America historically has been a meritocracy, and the pay of workers has usually been pretty closely associated with what they add to the national output (big exception: slavery before 1865). Oprah Winfrey makes much more than college professors because she adds more value to more people, but the professors make more than the custodians whose contribution is adjudged typically to be less. But what about university presidents?

Two data sources released recently offer some insights. Forbes released its 2021 Top College rankings, while the Chronicle of Higher Education updated salary data on public university presidents. One would expect a positive correlation between university excellence, recent financial success, and/or school size on the one hand and pay on the other. Maybe it is there, but I could not see it upon admittedly fairly cursory examination.

Forbes tell us that the best American college is the University of California, especially its Berkeley campus, but three other branches of that school are also in Forbes’s top 25 (UCLA, San Diego and Davis). Moreover, with 10 undergraduate campuses and many top-flight graduate and research institutions, UC is one of the nation’s largest universities. According to newspaper reports, the recently appointed president of the University of California, Michael Drake, makes less than $900,000 annually, yet the Chronicle reports 16 public school presidents make substantially more—over $1 million. Isn’t it peculiar that the president of Augusta University (a Georgia school not as highly regarded by Forbes as Georgia Tech, the University of Georgia, Georgia State and other Georgia institutions), makes substantially more than the highest paid UC president?

And how do you explain super high presidential compensation in Texas? Six of the 25 top-paid presidents come from the Lone Star State—Michael Young of Texas A&M (ranked 50th by Forbes) made nearly twice as much as President Drake. Yet Texas places but one school in the top 25 on the Forbes best college list, and it is a private institution (Rice). Why do the presidents of schools relatively lowly ranked by Forbes, such as Augusta U. and the University of Nebraska at Omaha, make more than the leaders of the vastly larger and more prestigious University of California? Why does the President of Wayne State University, ranked 341st by Forbes, make more than the President of the 21st rank (top non-California public university) and much larger University of Michigan, located only a commuting distance away?

To be sure, a few caveats are in order. The presidents of private schools often make far more than their public school counterparts. The Chronicle listed 26 private university presidents making at least $1.5 million annually in 2018. Paula Wallace, president of the smallish Savannah College of Arts and Design, has made more than $2 million annually for many years. Also, some presidents receive unusually large single-year payments, for example deferred compensation paid at retirement, that do not represent their typical salary.
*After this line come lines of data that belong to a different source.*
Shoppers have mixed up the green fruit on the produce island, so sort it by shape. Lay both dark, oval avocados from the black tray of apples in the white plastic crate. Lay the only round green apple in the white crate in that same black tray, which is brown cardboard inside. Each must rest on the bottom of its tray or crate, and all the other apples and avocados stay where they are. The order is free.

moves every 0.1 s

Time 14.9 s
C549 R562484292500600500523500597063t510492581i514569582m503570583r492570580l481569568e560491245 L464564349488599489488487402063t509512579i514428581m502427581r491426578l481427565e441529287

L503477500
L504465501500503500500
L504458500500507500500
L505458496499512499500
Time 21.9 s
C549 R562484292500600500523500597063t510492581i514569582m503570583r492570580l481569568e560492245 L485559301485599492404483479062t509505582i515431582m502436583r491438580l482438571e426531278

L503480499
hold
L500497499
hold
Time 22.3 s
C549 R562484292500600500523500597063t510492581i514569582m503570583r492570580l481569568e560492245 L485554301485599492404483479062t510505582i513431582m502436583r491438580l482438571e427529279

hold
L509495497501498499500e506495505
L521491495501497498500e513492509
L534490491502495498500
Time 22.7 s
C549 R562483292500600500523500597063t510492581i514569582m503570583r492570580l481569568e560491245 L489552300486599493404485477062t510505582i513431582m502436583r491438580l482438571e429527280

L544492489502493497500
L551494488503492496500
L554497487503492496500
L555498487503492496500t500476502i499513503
Public university presidents with superlative national reputations—Michael Crow (Arizona State), Mitch Daniels (Purdue), and Gordon Gee (West Virginia) are three examples- tend to be well-paid (roughly one million dollars each), but make far less than the more than $1.7 million paid, for example, to the highest-paid public university leader, longtime president of the University of Kentucky (Forbes ranked 210th), Eli Capilouto.

Several observations: A quarter century ago, presidents of top-flight public schools like the University of Michigan made less than $200,000 annually, maybe $350,000 in today’s dollars. Was the subsequent dramatic increase in presidential pay desirable or necessary? Related to that, search firms and consultants have infested academia, and they are biased towards pushing pay levels higher. Why do university presidents in most states make much more than the governors (and sometimes even half as much as the football coach himself)? There is a lot of what economists call “rent seeking” going on in academia.

I believe that a successful university president can increase her or his income substantially by becoming cozy with governing board members, and more than ever those boards are beguiled, bribed (e.g., trips on university airplanes to exotic locations) and sometimes bamboozled by smooth-talking presidents (con artists?). When the “bottom line” is so ill defined, crazy results are inevitable.